Fracios K., então com 20 anos, ficou com uma mulher bem louca num bar chamado Dinkytown, lá em 2017. Ele levou a moça pra casa e fez sexo com ela no sofá, mas segundo a mulher, ela estava desacordada.


Em um julgamento no tribunal do condado de Hennepin, em 2019, ele foi condenado pelo júri por conduta sexual criminosa de terceiro grau. O advogado de Fracios argumentou que tal condenação não é aplicável, pois ela prevê que a vítima tenha sido drogada ou alcoolizada sem o seu consentimento.

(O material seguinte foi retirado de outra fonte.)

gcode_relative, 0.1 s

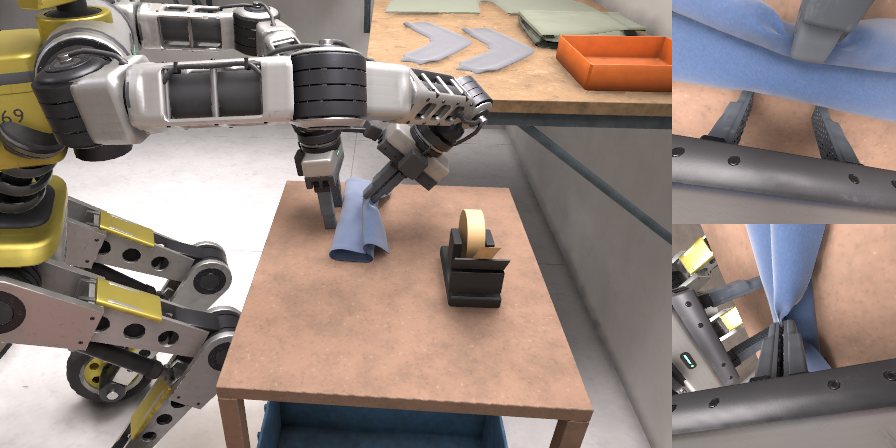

A Corte de Apelações, embora dividida, confirmou a sentença, mas o Supremo Tribunal anulou a sentença e ordenou um novo julgamento. Isso porque o "terceiro grau" ali mencionado implica que a vítima, de fato, esteja mentalmente incapacitada, mas só por meios incapacitantes que não foram consentidos pela pessoa.


Mas nesse caso, a vítima foi vista tomando um tarja preta e virando 5 doses de vodka em sequência voluntariamente. Ou seja, no novo julgamento, Fracios será condenado, provavelmente, por um grau menor de abuso sexual, o que não dará quase nada pra ele de pena. Em resposta a isso, um projeto de lei na casa legislativa do estado entrou em tramitação, pedindo que a noção desse crime seja ampliada pra qualquer incapacitação mental, mesmo com o consentimento da pessoa.